Days we’d had of hot weather. The sunlight on the concrete flags by the bins looked foreign in its brightness. Grass stopped growing. A plague of ants in the kitchen finally made me clear out the cupboards, whizz away all those ancient tins with their laughable price labels, and in turn that had sparked off a kind of frenzy to improve the whole house. I bought a nice patterned Will-proof oilcloth for the table, and washed all my cushion covers and touched up the paintwork round the doors. I papered over some blurred stencilling I’d done above the picture rail in my bedroom. The old wooden knobs on my chest of drawers I unscrewed and replaced with blue and white ceramic ones I’d seen in Better Homes magazine.
Now the garden wanted tidying, and I’d had this idea of replanting a flowerbed I’d let go, putting in some Michaelmas daisies and maybe some pinks the way my mother used to have it. The hydrangea near the back fence also needed replacing. There’d always been a hydrangea there as long as I could remember; as a child I used to sit under it and pick big green caterpillars off the leaves, mad things with horns on the end and yellow flashes down their sides. Then I’d take them indoors, one hand cupped over the other, to make Mum scream. Fine, she was, with dead rodents, but there was something about a grub she couldn’t abide. I thought it was funny to watch her cringe. Occasionally I wouldn’t even be holding a caterpillar in there, just empty palms, and she’d still have a fit. Then one time my dad was home and he cottoned on to what I was up to. He didn’t shout, he was never one for shouting. He just led me upstairs and said, ‘Would you like it if I turned off the light at bedtime and shut the door on you? Would you think that was funny?’ Because at that time I was terrified of the dark. And that was it. No fuss, no lecture, he straight away made me see what I was doing wrong. He’d have made a brilliant teacher. Wasted, he was, at that paper mill.

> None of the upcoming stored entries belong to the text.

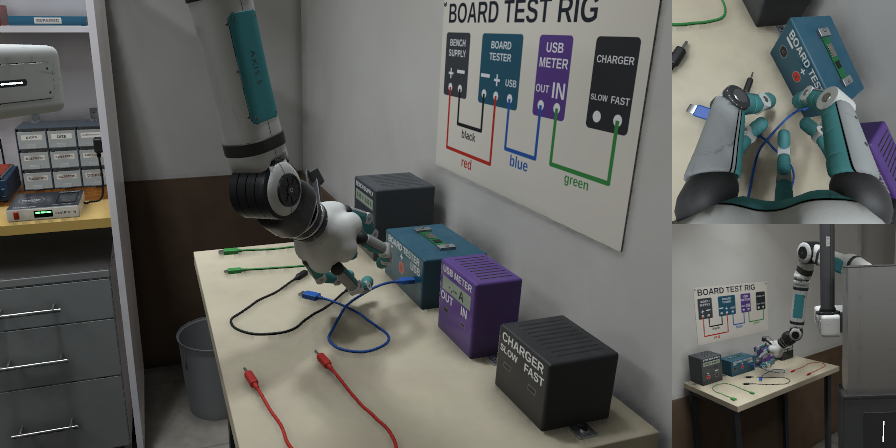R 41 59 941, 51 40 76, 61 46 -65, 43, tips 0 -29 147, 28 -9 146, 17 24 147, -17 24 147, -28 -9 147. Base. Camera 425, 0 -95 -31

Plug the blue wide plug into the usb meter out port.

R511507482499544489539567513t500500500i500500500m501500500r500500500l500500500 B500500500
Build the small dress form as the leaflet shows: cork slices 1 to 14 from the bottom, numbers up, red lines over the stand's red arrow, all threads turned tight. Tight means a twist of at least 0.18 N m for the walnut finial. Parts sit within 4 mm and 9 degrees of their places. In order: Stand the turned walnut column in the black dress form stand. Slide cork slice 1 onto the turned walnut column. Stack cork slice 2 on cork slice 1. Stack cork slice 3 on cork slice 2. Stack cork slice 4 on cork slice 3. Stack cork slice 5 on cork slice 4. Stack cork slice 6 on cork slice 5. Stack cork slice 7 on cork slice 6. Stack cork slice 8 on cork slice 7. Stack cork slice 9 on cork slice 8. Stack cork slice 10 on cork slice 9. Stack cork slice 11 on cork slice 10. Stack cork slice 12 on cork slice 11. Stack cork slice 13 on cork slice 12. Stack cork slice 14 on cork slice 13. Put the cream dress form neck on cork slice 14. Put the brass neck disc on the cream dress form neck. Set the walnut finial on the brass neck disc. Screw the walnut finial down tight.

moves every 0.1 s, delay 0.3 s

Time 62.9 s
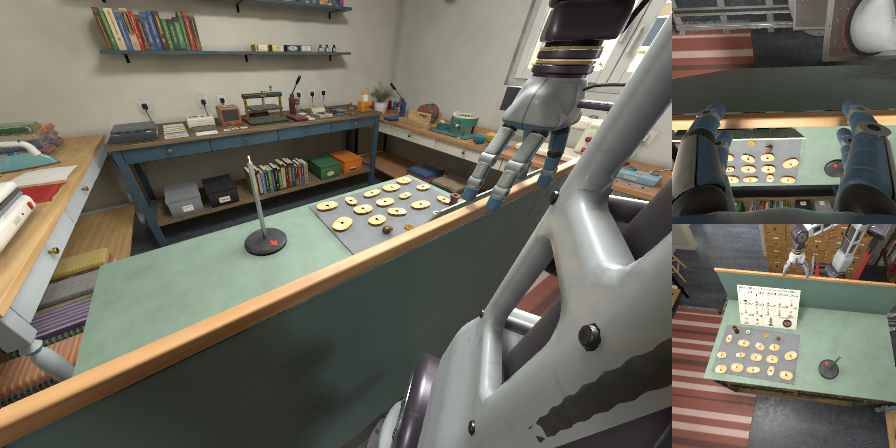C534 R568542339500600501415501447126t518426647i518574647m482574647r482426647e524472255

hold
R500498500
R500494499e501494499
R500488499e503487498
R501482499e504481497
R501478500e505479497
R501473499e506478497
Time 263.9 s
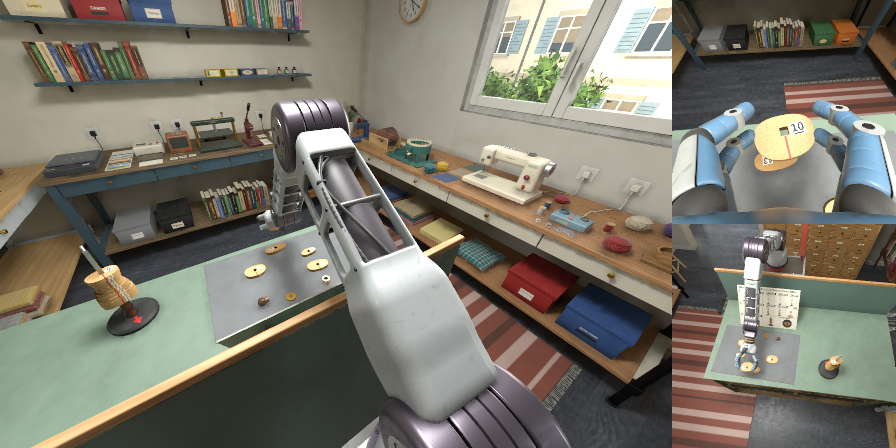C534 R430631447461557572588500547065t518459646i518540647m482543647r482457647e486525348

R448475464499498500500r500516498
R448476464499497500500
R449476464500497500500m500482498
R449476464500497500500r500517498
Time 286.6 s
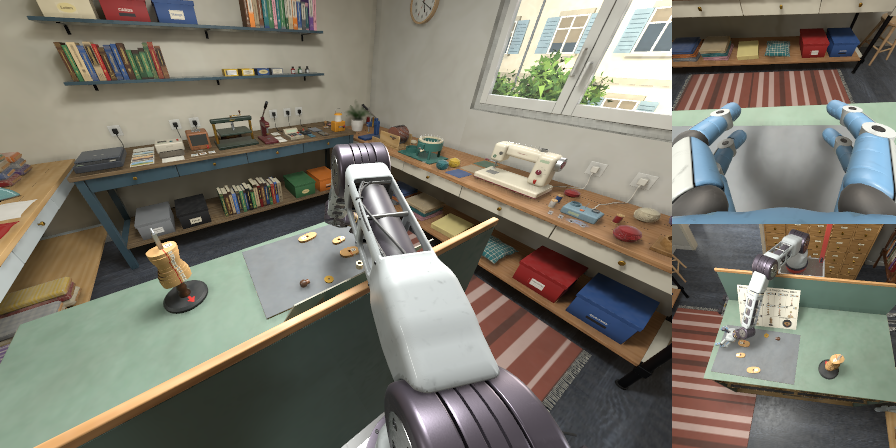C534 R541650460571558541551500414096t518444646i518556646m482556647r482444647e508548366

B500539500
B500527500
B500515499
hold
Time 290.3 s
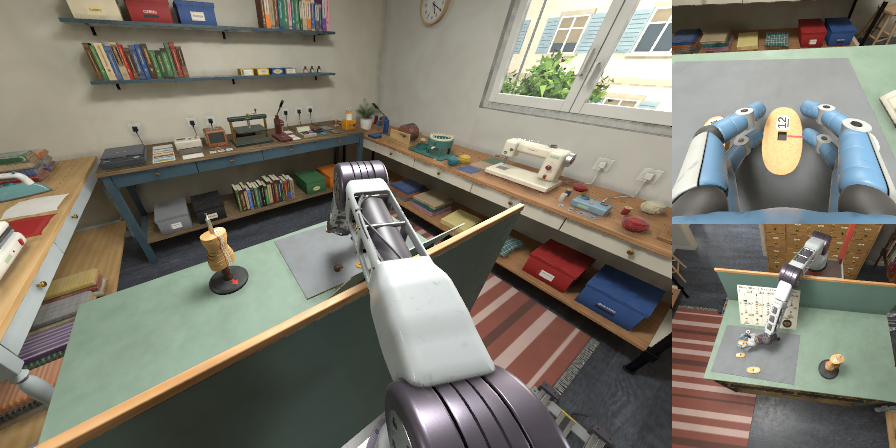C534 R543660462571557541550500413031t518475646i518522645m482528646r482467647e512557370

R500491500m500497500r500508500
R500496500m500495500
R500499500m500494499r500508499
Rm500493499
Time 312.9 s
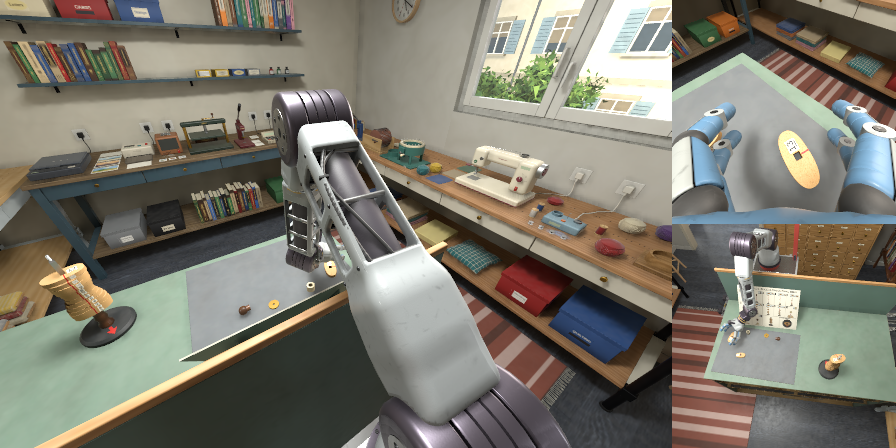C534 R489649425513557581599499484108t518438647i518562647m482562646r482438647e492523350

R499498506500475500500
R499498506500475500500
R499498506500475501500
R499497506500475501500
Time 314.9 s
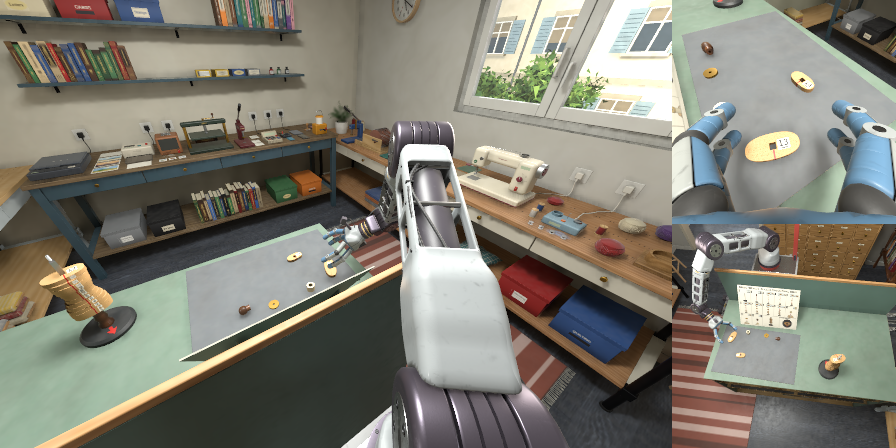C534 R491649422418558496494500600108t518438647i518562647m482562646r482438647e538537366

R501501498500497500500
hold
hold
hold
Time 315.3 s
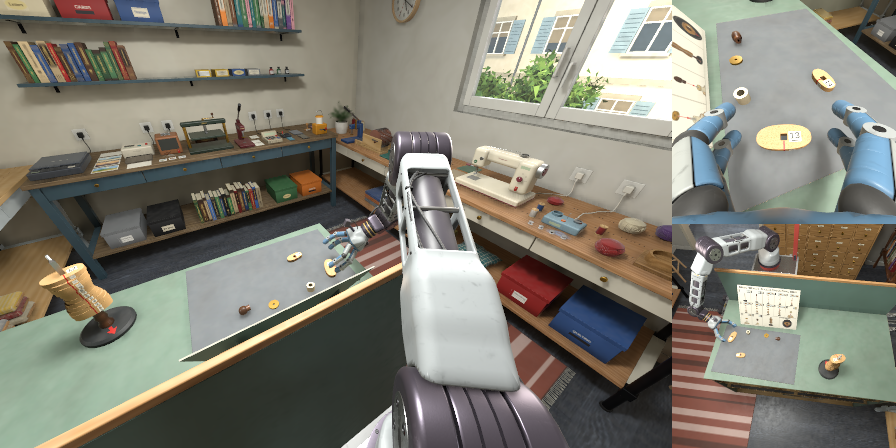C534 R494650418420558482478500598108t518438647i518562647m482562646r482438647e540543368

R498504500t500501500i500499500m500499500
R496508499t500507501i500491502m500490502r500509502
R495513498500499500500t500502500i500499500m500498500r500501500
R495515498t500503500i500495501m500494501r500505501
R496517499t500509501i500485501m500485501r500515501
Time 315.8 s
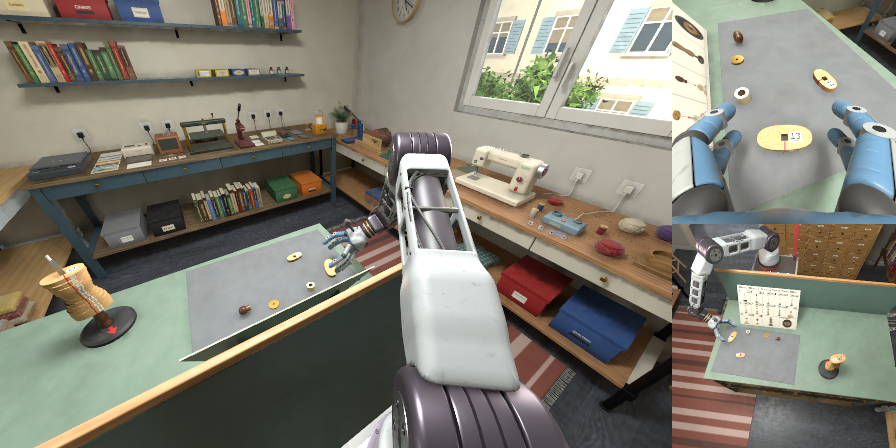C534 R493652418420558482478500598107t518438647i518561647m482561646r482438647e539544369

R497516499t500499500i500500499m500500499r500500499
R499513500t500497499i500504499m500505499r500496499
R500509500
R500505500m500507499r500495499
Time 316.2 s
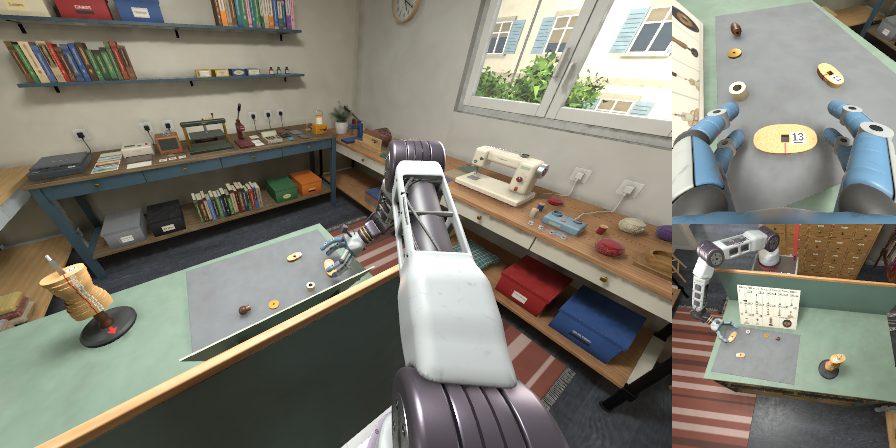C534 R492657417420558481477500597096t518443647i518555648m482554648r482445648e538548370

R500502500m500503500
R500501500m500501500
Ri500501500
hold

I switched the hose to mist and began working my way across the overgrown bed, starting at the shed end and moving along, layering on moisture, quenching the grass and weeds so every leaf and blade shuddered with a bend-and-spring-up action. I imagined the beetles and bugs underneath scurrying for shelter. Where were the green caterpillars these days? You never saw them any more. A whole lot of things had quietly disappeared while I was growing middle-aged.
Water gathered in the hollows and trickled out onto the flags, carrying dust and greenflies with it. I let myself imagine my mother inside the house, pushing bedsheets into the old top-loader we used to have, or shaking Lux flakes into a bowl to rinse her tights. Nowadays Better Homes shows wooden airers hanging from ceilings with bunches of herbs tied to them or copper pans, very chic; when I was little, we used our airer to dry clothes. The maiden, Mum called it. Bill, the maiden’s stuck again, fetch a chair. Dimly I remembered her electric mangle with marbled green rollers, and a spin dryer with an elephant trunk-style pipe you had to drape out of the window. I could almost smell the steamy laundry if I concentrated. My scalp prickled and I thought, If I turned round now she’d be there at the kitchen window. She would. What would she be mouthing at me through the clouded glass?
‘Hullo, Karen.’
The voice came out of the blue, and in my shock I fumbled the hose, squirting my own crotch, chest and chin. Eric was standing at the fence, watching me. I tried to say, ‘Hello,’ back, but it came out as ‘Hell.’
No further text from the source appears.